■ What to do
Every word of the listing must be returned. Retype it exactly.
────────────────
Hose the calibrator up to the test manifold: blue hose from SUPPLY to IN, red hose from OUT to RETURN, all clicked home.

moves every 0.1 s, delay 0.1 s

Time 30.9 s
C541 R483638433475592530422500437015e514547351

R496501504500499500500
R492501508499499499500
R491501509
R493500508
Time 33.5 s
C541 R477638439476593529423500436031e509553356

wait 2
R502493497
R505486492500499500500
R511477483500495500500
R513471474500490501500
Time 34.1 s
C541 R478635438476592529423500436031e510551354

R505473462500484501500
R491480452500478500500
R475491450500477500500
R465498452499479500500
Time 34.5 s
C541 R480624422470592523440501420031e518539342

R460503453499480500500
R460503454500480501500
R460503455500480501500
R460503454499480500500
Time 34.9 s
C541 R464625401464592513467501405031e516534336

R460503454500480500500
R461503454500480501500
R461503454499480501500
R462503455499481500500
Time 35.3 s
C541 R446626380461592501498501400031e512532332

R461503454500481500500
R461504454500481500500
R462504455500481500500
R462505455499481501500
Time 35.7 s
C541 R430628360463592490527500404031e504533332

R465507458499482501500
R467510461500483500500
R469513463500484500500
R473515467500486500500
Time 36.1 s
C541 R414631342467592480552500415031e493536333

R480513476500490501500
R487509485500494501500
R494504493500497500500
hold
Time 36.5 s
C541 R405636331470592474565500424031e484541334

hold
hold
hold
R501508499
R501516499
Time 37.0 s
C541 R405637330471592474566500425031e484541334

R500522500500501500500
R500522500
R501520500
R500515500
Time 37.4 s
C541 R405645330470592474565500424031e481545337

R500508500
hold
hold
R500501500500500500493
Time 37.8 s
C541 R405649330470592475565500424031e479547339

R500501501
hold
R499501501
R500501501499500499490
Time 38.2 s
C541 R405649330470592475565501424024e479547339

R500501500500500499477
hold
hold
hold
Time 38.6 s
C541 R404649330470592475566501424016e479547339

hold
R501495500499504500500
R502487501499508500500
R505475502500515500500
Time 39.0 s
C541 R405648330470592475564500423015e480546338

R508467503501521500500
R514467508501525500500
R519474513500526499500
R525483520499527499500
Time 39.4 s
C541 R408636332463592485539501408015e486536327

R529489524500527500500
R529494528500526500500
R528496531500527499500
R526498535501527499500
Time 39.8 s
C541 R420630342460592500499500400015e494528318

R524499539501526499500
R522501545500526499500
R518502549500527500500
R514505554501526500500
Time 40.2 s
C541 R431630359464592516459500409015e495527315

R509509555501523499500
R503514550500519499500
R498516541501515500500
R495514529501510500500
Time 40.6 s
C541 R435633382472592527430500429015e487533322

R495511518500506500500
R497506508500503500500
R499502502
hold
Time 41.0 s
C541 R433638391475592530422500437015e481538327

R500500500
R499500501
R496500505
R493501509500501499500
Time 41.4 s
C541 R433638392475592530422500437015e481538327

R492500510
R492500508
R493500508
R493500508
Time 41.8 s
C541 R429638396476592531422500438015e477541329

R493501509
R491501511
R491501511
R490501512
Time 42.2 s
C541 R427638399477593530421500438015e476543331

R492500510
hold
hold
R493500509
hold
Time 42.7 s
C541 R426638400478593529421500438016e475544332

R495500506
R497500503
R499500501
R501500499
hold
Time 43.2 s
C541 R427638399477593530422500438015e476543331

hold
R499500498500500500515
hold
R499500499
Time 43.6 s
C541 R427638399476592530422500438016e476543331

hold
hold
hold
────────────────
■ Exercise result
Hose the calibrator up to the test manifold: blue hose from SUPPLY to IN, red hose from OUT to RETURN, all clicked home.

moves every 0.1 s, delay 0.1 s

Time 30.9 s
C541 R483638433475592530422500437015e514547351

R496501504500499500500
R492501508499499499500
R491501509
R493500508
Time 33.5 s
C541 R477638439476593529423500436031e509553356

wait 2
R502493497
R505486492500499500500
R511477483500495500500
R513471474500490501500
Time 34.1 s
C541 R478635438476592529423500436031e510551354

R505473462500484501500
R491480452500478500500
R475491450500477500500
R465498452499479500500
Time 34.5 s
C541 R480624422470592523440501420031e518539342

R460503453499480500500
R460503454500480501500
R460503455500480501500
R460503454499480500500
Time 34.9 s
C541 R464625401464592513467501405031e516534336

R460503454500480500500
R461503454500480501500
R461503454499480501500
R462503455499481500500
Time 35.3 s
C541 R446626380461592501498501400031e512532332

R461503454500481500500
R461504454500481500500
R462504455500481500500
R462505455499481501500
Time 35.7 s
C541 R430628360463592490527500404031e504533332

R465507458499482501500
R467510461500483500500
R469513463500484500500
R473515467500486500500
Time 36.1 s
C541 R414631342467592480552500415031e493536333

R480513476500490501500
R487509485500494501500
R494504493500497500500
hold
Time 36.5 s
C541 R405636331470592474565500424031e484541334

hold
hold
hold
R501508499
R501516499
Time 37.0 s
C541 R405637330471592474566500425031e484541334

R500522500500501500500
R500522500
R501520500
R500515500
Time 37.4 s
C541 R405645330470592474565500424031e481545337

R500508500
hold
hold
R500501500500500500493
Time 37.8 s
C541 R405649330470592475565500424031e479547339

R500501501
hold
R499501501
R500501501499500499490
Time 38.2 s
C541 R405649330470592475565501424024e479547339

R500501500500500499477
hold
hold
hold
Time 38.6 s
C541 R404649330470592475566501424016e479547339

hold
R501495500499504500500
R502487501499508500500
R505475502500515500500
Time 39.0 s
C541 R405648330470592475564500423015e480546338

R508467503501521500500
R514467508501525500500
R519474513500526499500
R525483520499527499500
Time 39.4 s
C541 R408636332463592485539501408015e486536327

R529489524500527500500
R529494528500526500500
R528496531500527499500
R526498535501527499500
Time 39.8 s
C541 R420630342460592500499500400015e494528318

R524499539501526499500
R522501545500526499500
R518502549500527500500
R514505554501526500500
Time 40.2 s
C541 R431630359464592516459500409015e495527315

R509509555501523499500
R503514550500519499500
R498516541501515500500
R495514529501510500500
Time 40.6 s
C541 R435633382472592527430500429015e487533322

R495511518500506500500
R497506508500503500500
R499502502
hold
Time 41.0 s
C541 R433638391475592530422500437015e481538327

R500500500
R499500501
R496500505
R493501509500501499500
Time 41.4 s
C541 R433638392475592530422500437015e481538327

R492500510
R492500508
R493500508
R493500508
Time 41.8 s
C541 R429638396476592531422500438015e477541329

R493501509
R491501511
R491501511
R490501512
Time 42.2 s
C541 R427638399477593530421500438015e476543331

R492500510
hold
hold
R493500509
hold
Time 42.7 s
C541 R426638400478593529421500438016e475544332

R495500506
R497500503
R499500501
R501500499
hold
Time 43.2 s
C541 R427638399477593530422500438015e476543331

hold
R499500498500500500515
hold
R499500499
Time 43.6 s
C541 R427638399476592530422500438016e476543331

hold
hold
hold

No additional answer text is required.